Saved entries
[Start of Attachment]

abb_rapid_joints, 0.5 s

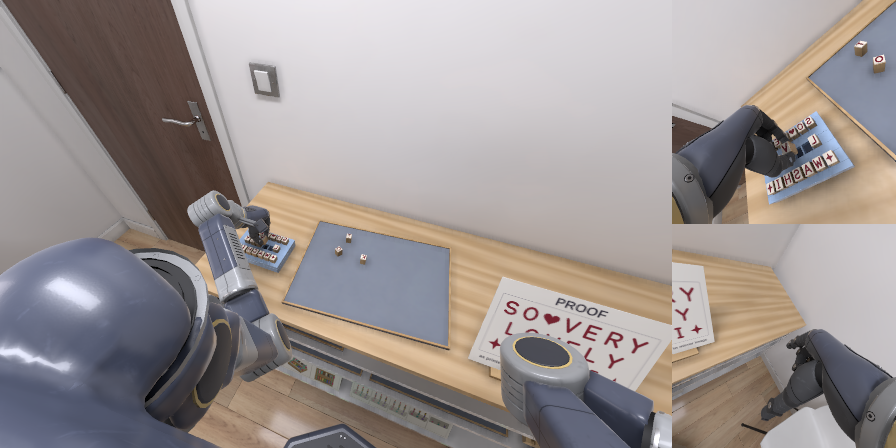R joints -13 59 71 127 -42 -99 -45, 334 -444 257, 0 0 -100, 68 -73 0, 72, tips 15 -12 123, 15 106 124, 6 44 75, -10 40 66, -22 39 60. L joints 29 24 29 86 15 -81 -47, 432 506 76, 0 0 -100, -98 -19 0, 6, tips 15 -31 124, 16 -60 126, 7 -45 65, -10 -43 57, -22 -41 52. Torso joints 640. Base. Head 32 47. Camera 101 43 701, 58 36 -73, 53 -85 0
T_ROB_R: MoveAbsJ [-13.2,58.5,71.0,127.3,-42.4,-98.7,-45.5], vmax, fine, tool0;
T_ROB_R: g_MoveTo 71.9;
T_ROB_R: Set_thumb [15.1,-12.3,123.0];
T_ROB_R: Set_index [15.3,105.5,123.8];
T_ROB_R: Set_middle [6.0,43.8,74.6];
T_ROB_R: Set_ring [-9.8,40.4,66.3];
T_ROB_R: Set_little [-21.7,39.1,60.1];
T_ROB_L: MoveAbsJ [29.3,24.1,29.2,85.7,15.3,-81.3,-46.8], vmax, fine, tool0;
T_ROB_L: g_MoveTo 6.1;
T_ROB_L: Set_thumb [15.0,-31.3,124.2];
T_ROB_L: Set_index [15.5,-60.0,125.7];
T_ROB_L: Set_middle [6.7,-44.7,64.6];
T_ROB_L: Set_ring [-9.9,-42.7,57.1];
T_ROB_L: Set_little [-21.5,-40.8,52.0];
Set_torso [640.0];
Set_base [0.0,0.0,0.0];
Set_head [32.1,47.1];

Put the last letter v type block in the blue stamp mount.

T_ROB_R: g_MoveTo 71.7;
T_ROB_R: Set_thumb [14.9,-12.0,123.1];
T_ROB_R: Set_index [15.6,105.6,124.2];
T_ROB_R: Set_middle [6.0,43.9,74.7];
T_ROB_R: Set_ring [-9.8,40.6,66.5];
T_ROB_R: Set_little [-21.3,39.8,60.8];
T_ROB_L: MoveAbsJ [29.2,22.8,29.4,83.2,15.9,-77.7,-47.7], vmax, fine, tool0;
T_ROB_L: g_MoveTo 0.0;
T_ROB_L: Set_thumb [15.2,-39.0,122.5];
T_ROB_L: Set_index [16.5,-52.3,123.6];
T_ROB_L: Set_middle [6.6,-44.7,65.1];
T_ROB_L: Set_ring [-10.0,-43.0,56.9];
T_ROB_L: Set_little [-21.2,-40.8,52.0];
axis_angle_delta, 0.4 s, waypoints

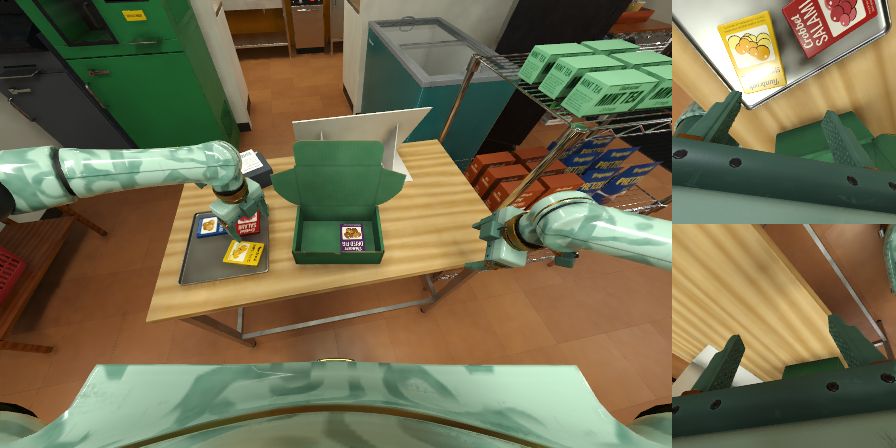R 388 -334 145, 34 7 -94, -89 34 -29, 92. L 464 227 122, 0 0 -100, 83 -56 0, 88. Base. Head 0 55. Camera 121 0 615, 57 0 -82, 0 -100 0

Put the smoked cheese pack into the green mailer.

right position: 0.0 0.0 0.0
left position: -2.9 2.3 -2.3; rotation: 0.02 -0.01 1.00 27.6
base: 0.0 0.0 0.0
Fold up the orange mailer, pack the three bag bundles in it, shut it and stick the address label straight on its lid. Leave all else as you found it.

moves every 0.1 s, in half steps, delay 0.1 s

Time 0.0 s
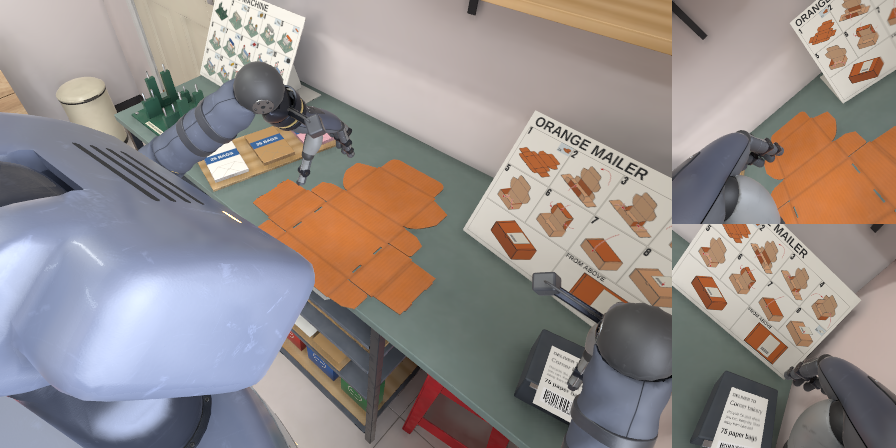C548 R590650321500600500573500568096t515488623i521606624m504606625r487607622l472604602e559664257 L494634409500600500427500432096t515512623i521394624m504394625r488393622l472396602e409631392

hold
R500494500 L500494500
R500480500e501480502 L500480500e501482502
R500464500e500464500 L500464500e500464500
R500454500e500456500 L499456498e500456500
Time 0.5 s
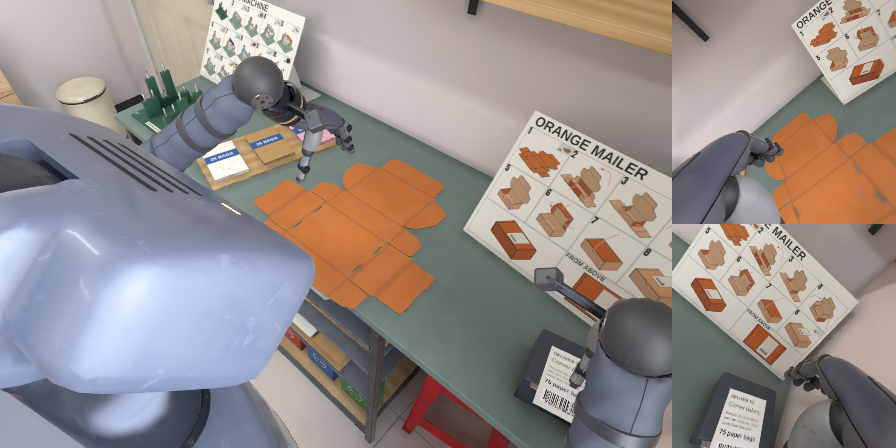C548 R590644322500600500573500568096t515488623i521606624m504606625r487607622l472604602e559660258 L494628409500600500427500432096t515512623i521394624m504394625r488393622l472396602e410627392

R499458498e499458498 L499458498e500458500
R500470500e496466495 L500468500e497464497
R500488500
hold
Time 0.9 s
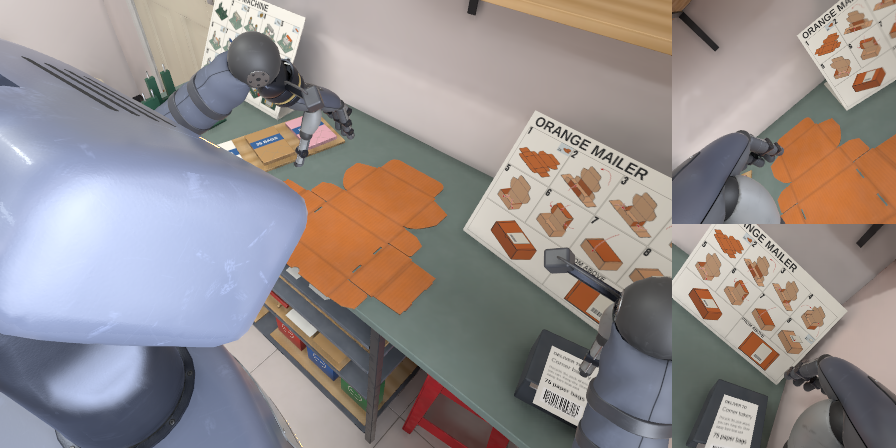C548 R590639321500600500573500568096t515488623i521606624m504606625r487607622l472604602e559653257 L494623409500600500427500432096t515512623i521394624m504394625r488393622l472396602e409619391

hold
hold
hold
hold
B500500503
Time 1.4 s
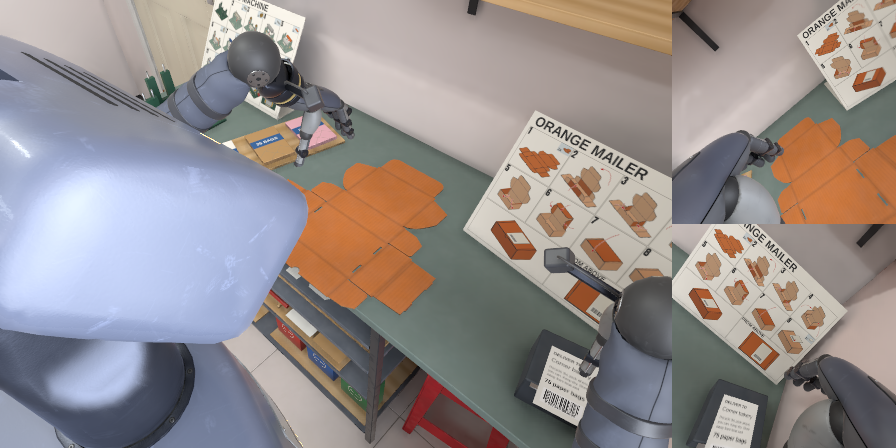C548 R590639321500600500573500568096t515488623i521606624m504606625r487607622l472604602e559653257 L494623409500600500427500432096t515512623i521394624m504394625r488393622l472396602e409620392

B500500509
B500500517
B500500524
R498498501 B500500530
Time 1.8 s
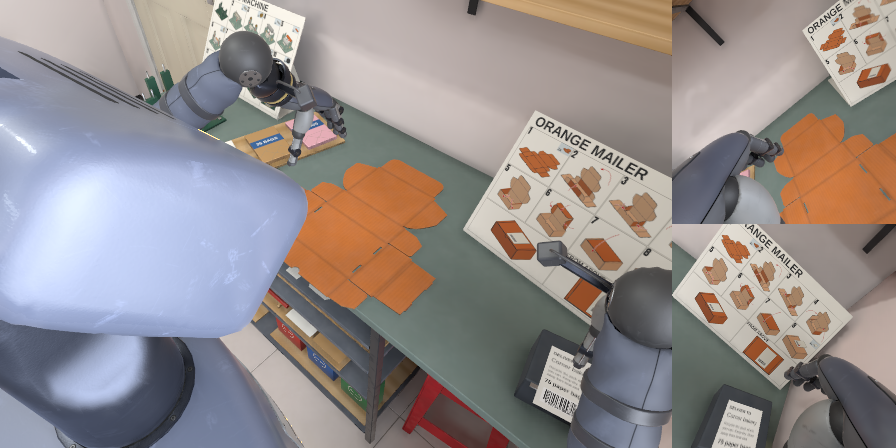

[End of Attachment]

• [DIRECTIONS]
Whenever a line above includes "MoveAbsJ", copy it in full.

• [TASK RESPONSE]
T_ROB_R: MoveAbsJ [-13.2,58.5,71.0,127.3,-42.4,-98.7,-45.5], vmax, fine, tool0;
T_ROB_L: MoveAbsJ [29.3,24.1,29.2,85.7,15.3,-81.3,-46.8], vmax, fine, tool0;
T_ROB_L: MoveAbsJ [29.2,22.8,29.4,83.2,15.9,-77.7,-47.7], vmax, fine, tool0;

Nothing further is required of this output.